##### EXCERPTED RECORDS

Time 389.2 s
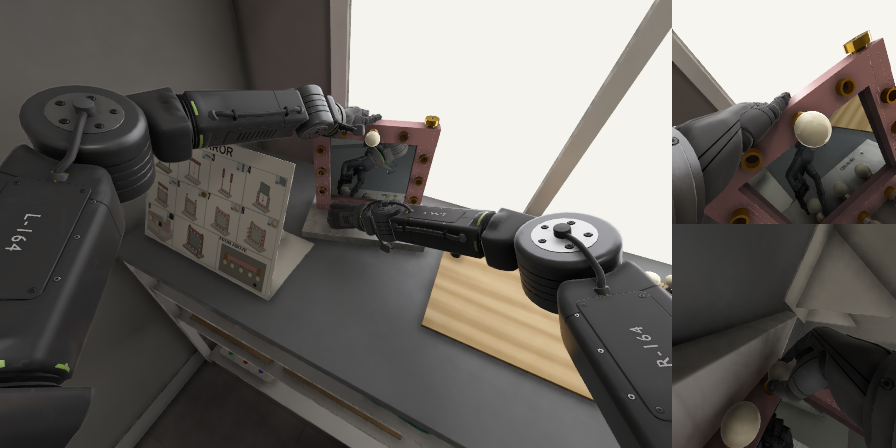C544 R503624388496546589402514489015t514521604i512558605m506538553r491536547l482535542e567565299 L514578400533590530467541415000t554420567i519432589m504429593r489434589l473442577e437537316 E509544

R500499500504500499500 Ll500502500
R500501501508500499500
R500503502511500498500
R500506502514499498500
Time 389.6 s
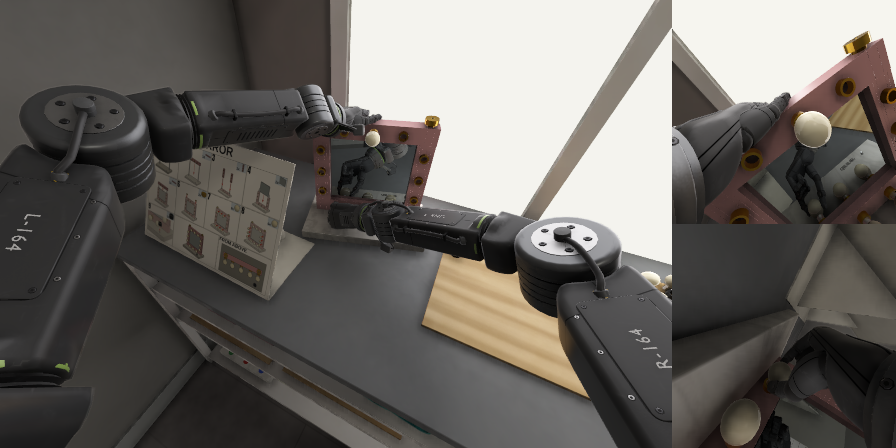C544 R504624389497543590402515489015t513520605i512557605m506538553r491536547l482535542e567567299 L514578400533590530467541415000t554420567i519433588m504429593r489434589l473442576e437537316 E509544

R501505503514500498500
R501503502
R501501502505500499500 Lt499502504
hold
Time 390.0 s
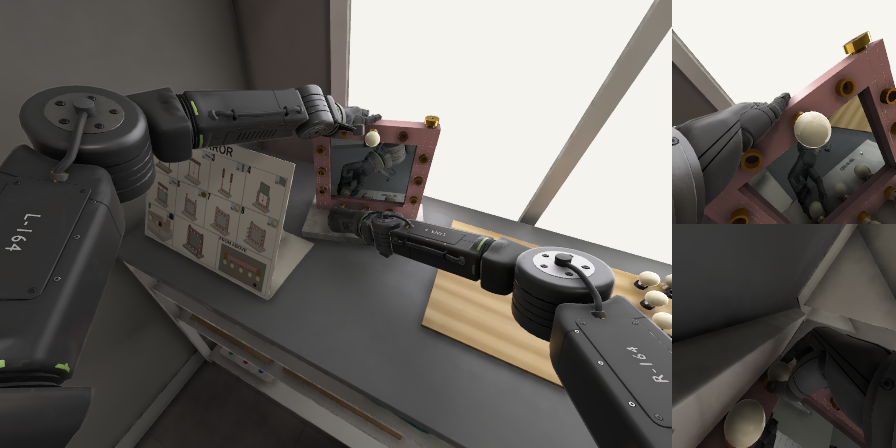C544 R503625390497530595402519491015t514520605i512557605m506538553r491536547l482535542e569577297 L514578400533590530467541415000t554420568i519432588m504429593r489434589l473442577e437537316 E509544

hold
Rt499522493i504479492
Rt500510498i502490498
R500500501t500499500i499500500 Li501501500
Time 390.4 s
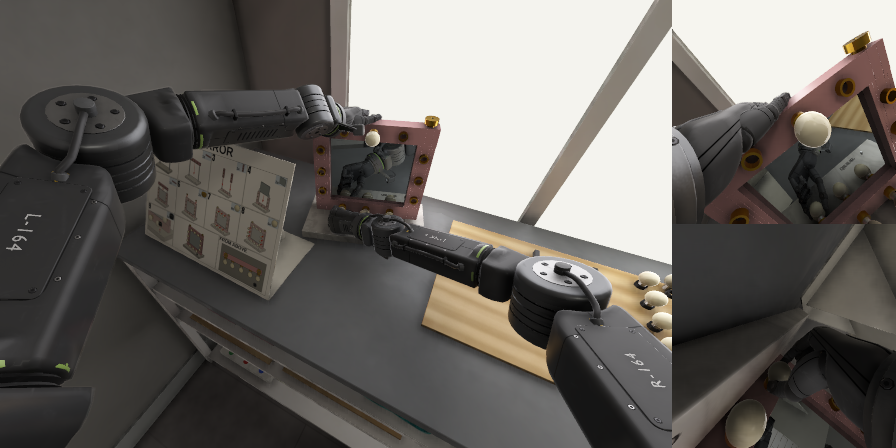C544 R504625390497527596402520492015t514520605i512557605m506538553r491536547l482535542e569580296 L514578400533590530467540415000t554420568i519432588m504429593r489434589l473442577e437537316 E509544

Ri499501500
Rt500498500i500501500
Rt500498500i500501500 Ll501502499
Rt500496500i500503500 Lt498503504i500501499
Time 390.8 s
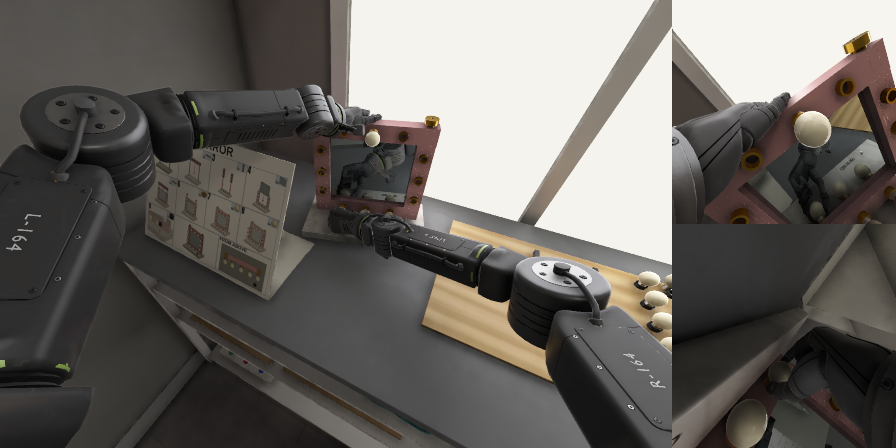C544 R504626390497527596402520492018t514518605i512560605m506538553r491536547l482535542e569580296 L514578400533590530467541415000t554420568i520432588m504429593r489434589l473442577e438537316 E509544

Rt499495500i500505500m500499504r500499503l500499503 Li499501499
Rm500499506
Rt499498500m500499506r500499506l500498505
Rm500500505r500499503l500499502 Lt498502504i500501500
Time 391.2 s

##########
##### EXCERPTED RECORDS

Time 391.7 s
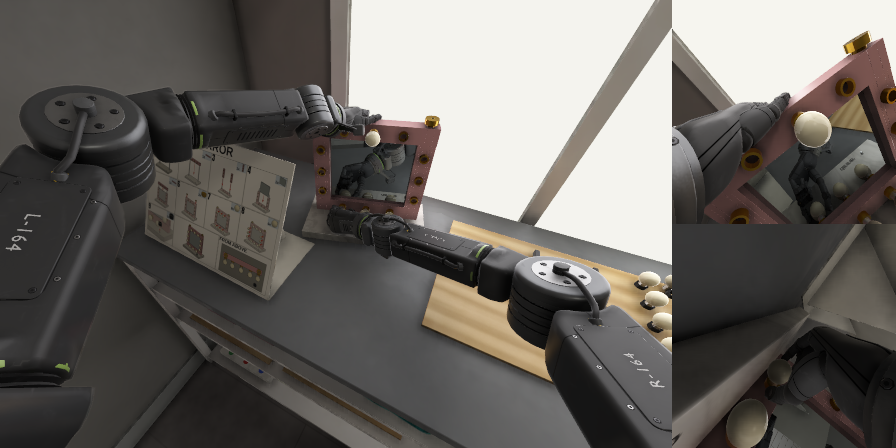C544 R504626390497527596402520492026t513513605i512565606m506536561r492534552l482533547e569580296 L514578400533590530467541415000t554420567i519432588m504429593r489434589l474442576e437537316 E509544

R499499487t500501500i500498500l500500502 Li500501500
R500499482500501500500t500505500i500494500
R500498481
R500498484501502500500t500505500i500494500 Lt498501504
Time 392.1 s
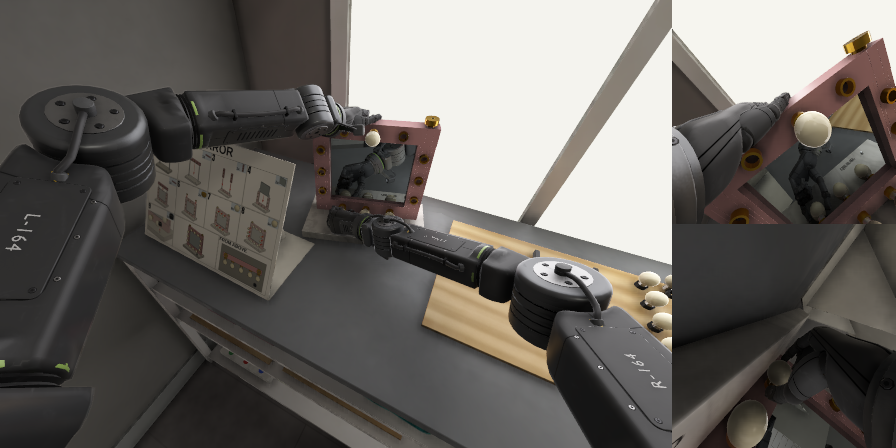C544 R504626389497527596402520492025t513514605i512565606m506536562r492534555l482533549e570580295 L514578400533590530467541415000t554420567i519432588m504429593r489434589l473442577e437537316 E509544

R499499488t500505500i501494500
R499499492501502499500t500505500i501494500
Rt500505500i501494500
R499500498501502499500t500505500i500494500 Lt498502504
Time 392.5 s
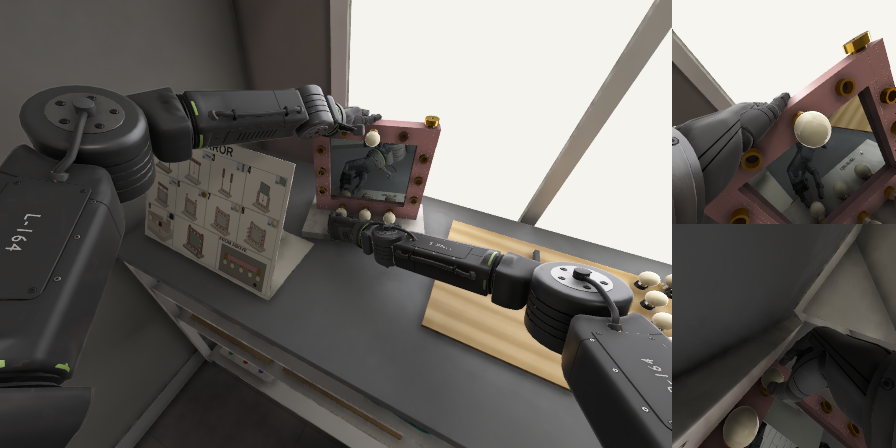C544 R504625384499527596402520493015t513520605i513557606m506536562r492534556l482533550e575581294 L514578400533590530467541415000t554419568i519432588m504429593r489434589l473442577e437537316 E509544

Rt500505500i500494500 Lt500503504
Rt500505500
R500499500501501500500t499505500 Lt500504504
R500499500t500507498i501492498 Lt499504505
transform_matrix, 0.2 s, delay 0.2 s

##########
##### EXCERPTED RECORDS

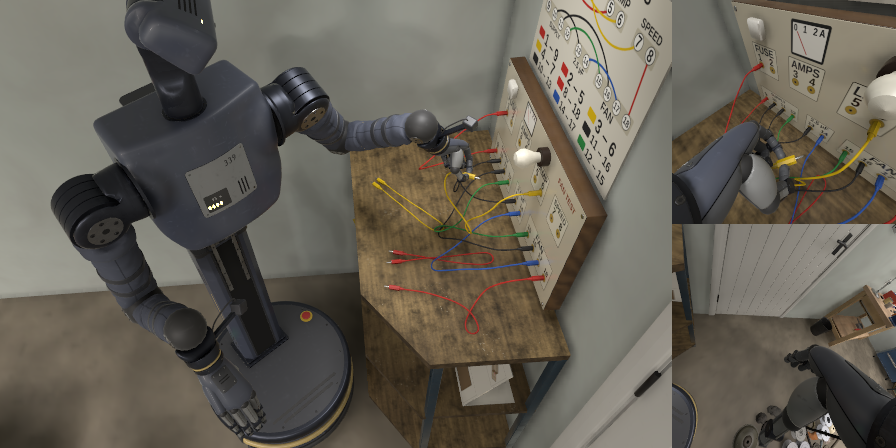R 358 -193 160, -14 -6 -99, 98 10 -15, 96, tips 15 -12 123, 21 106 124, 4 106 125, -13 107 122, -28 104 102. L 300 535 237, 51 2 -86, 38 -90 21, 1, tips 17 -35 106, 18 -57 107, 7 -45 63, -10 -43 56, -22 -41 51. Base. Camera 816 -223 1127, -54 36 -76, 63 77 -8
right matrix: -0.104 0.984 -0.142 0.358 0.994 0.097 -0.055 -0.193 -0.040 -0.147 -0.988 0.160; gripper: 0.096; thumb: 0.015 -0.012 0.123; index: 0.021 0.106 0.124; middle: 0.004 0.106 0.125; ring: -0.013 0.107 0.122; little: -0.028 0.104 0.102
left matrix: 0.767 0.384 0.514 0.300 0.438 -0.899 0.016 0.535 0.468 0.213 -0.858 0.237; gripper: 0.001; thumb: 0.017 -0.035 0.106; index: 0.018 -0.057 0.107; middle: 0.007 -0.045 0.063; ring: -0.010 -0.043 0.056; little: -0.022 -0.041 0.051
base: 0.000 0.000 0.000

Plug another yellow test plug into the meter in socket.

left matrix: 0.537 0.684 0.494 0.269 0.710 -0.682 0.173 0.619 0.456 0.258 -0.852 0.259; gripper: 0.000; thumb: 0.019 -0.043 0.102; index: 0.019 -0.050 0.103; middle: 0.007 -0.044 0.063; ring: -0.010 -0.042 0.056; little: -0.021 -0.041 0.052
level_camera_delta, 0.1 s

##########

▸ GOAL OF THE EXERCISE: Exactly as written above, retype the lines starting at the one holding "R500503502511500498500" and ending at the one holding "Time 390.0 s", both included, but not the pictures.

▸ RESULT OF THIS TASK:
R500503502511500498500
R500506502514499498500
Time 389.6 s
C544 R504624389497543590402515489015t513520605i512557605m506538553r491536547l482535542e567567299 L514578400533590530467541415000t554420567i519433588m504429593r489434589l473442576e437537316 E509544

R501505503514500498500
R501503502
R501501502505500499500 Lt499502504
hold
Time 390.0 s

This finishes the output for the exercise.